El complejo caso que afecta a la ministra de Seguridad Ha sido un foco de mucha complicación para el gobierno el que todavía no se haya logrado dar con una versión definitiva de por qué se removió a la exjefa de inteligencia de la PDI, alimentando todo tipo de suspicacias. Cabe esperar que la comparecencia del director de la institución ante el Congreso despeje las dudas en forma definitiva.

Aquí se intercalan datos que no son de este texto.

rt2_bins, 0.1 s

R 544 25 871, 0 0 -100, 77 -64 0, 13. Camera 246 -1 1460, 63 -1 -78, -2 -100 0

Los cuestionamientos de que ha sido objeto la ministra de Seguridad, Trinidad Steinert, a raíz de las confusas versiones que existen respecto de las razones que llevaron a solicitar la renuncia de la exjefa de inteligencia de la PDI Consuelo Peña -tercera en la línea del alto mando, y que por su extensa trayectoria incluso contaba con el potencial para llegar a ser la primera mujer en ocupar la dirección general- han abierto un delicado flanco para el gobierno del Presidente José Antonio Kast, todo lo cual desde luego ha impedido que en este tiempo se haya podido desplegar una agenda en materia de seguridad, uno de los ejes centrales de su mandato. Apenas asumida en el cargo, la ministra solicitó antecedentes pormenorizados a la PDI para indagar sobre las razones que tuvo la exjefa de inteligencia para ordenar el traslado de cuatro funcionarios a distintas zonas del país, quienes eran cercanos a Steinert en los tiempos que se desempeñó como fiscal regional en la zona norte.

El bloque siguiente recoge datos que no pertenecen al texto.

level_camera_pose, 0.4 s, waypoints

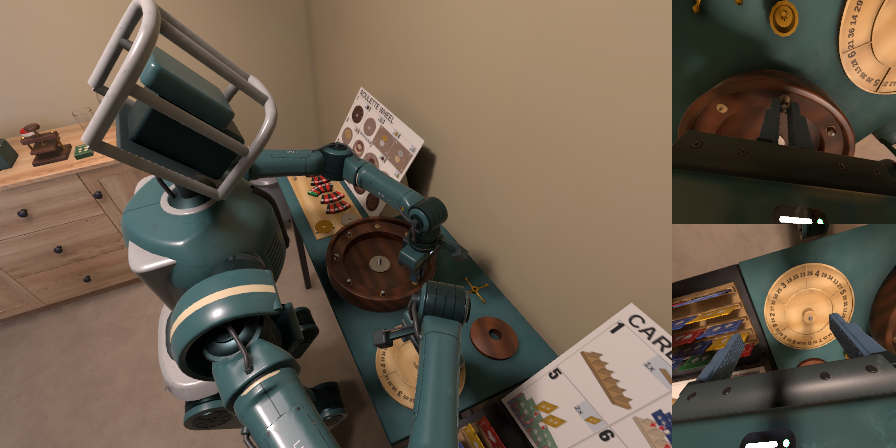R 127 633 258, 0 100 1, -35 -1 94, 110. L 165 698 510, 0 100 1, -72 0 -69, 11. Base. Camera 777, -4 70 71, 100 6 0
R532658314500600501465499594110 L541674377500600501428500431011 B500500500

El oficio fue respondido por la funcionaria, explicando las razones, y llamó la atención que respecto de un subprefecto señalara que este presentaba algunos problemas de competencia para el cargo en dicha zona. Lo cierto es que apenas recibida la respuesta se cursa la renuncia de Peña, ante lo cual la versión de Steinert es que ello se trató de una decisión que adoptó el propio director de la PDI, Eduardo Cerna, y que ella no tiene “rencillas con nadie”.
Dicha versión fue respaldada esta semana por el propio Presiente Kast, trasladando así la responsabilidad a Cerna, quien este lunes deberá comparecer ante una comisión del Congreso para ahondar sobre este hecho, donde sectores de oposición siguen manteniendo dudas acerca de la neutralidad de Steinert en este caso. Llama profundamente la atención que transcurridas más de tres semanas desde que la funcionaria de la PDI fuera removida todavía no haya sido posible despejar en forma clara y definitiva las razones de esta abrupta decisión, dejando en el aire una serie de interrogantes, abriendo con ello todo tipo de suspicacias, especialmente si pudo haber habido presiones desde la propia ministra de Seguridad para forzar su salida, lo que exigen su pronta aclaración.

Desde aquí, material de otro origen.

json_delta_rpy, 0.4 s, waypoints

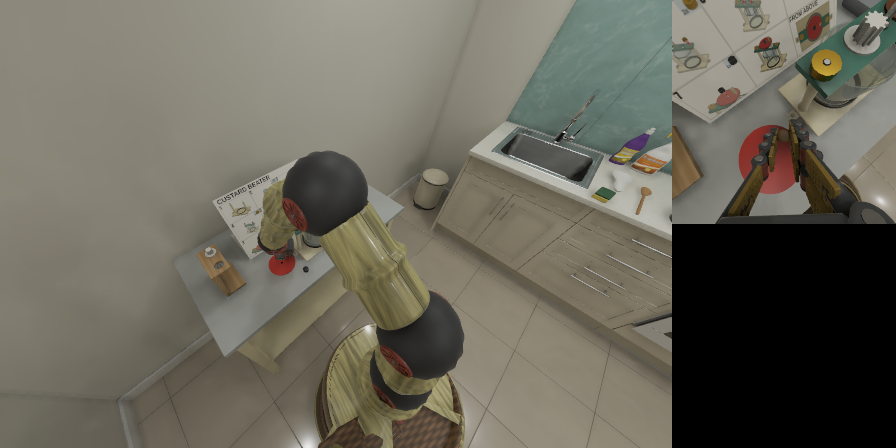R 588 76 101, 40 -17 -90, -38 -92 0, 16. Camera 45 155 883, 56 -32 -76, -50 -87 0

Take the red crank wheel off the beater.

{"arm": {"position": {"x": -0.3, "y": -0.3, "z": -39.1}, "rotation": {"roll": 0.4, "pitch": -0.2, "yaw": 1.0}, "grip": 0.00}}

Desde luego, si fue una decisión que adoptó el propio director de la PDI, no deja de ser llamativo que ello tenga lugar cuando apenas en septiembre pasado él mismo confirmó el nuevo alto mando de la PDI, incluyendo a Peña en el estratégico cargo de jefa de inteligencia. Es por tanto relevante despejar en qué momento Cerna tomó conocimiento de los antecedentes que justificaron su remoción, los que aún no se conocen, pero respecto de los cuales cabe suponer que deberían ser lo suficientemente comprometedores si es que dieron pie a su baja.